Tribunal Administratif de Montpellier — Décision N° TA34-2600876

jeudi 12 février 2026

JuridictionTribunal Administratif de Montpellier
SectionTribunal Administratif de Montpellier
N° DossierTA34-2600876
TypeOrdonnance
RecoursExcès de pouvoir
PublicationC

Résumé IA

Le Tribunal administratif de Montpellier, statuant en référé, a rejeté la requête de M. B... qui demandait la suspension d’une décision de la commission des droits et de l’autonomie des personnes handicapées de l’Hérault fixant une date d’effet tardive pour l’allocation aux adultes handicapés. Le juge a constaté que, conformément aux articles L. 241-6 et L. 241-9 du code de l’action sociale et des familles, ce litige relève de la compétence du tribunal judiciaire (pôle social) et non de la juridiction administrative.

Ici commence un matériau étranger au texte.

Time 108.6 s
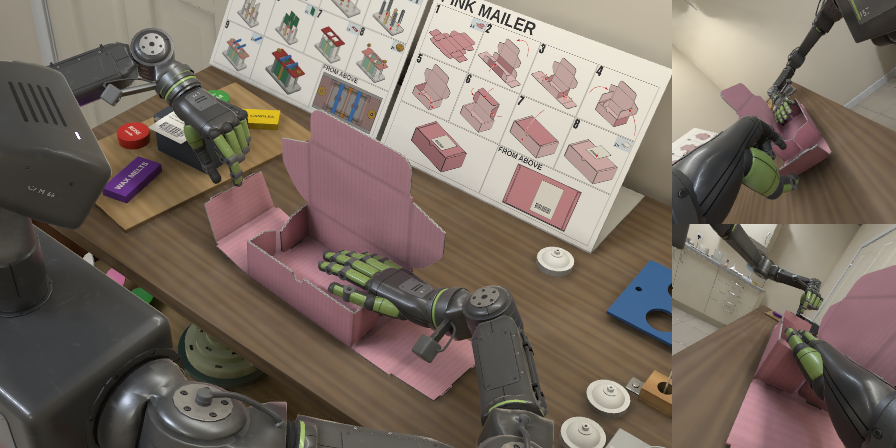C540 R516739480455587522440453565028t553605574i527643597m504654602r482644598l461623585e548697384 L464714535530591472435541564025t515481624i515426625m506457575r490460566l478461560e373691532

En application de l’article L. 522-3 du code de justice administrative, la requête a été rejetée comme manifestement irrecevable pour incompétence.

Texte intégral

Vu la procédure suivante :

Par une requête enregistrée et complétée les 5, 7 et 10 février 2026, M. A... B... demande au juge des référés, saisi en application de l’article L. 521-1 du code de justice administrative, de suspendre l’exécution de la décision du 15 janvier 2026 prise par la commission des droits et de l'autonomie des personnes handicapées de l’Hérault, en tant qu’elle fixe une date d’effet tardive de l’allocation aux adultes handicapées, jusqu’à ce qu’il soit statué au fond.

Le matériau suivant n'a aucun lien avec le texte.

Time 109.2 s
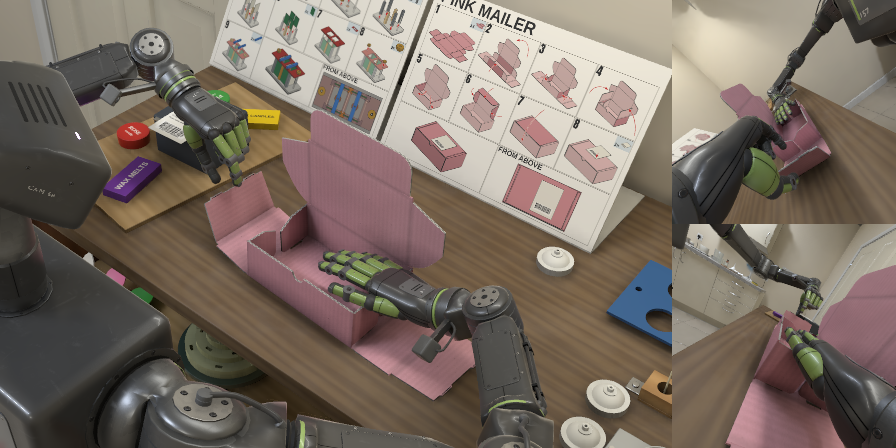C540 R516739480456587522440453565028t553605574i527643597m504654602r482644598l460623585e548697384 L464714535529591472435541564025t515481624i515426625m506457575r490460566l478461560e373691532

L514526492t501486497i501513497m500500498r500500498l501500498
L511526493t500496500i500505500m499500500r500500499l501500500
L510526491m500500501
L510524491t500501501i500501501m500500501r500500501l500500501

Vu les autres pièces du dossier.

Vu :
- le code de l’action sociale et des familles ;
- le code de justice administrative.

La présidente du tribunal a désigné Mme Encontre, vice-présidente, pour statuer sur les demandes de référé.

Considérant ce qui suit :

1. Aux termes de l’article L. 521-1 du code de justice administrative : « Quand une décision administrative, même de rejet, fait l’objet d’une requête en annulation ou en réformation, le juge des référés, saisi d’une demande en ce sens, peut ordonner la suspension de l’exécution de cette décision, ou de certains de ses effets, lorsque l’urgence le justifie et qu’il est fait état d’un moyen propre à créer, en l’état de l’instruction, un doute sérieux quant à la légalité de la décision. (…) ». Aux termes de l’article L. 522-1 du même code : « Le juge des référés statue au terme d’une procédure contradictoire écrite ou orale. Lorsqu’il lui est demandé de prononcer les mesures visées aux articles L. 521-1 et L. 521-2, de les modifier ou d’y mettre fin, il informe sans délai les parties de la date et de l’heure de l’audience publique (...) ». Aux termes de l’article L. 522-3 de ce code : « Lorsque la demande ne présente pas un caractère d'urgence ou lorsqu'il apparaît manifeste, au vu de la demande, que celle-ci ne relève pas de la compétence de la juridiction administrative, qu'elle est irrecevable ou qu'elle est mal fondée, le juge des référés peut la rejeter par une ordonnance motivée sans qu'il y ait lieu d'appliquer les deux premiers alinéas de l'article L. 522-1. ». En vertu de ces dernières dispositions, le juge des référés peut, par une ordonnance motivée, rejeter une requête, sans instruction ni audience, notamment lorsqu’elle est dénuée d’urgence, ou qu’il apparaît manifeste, au vu de la demande, que celle-ci ne relève pas de la compétence de la juridiction administrative, est irrecevable ou mal fondée.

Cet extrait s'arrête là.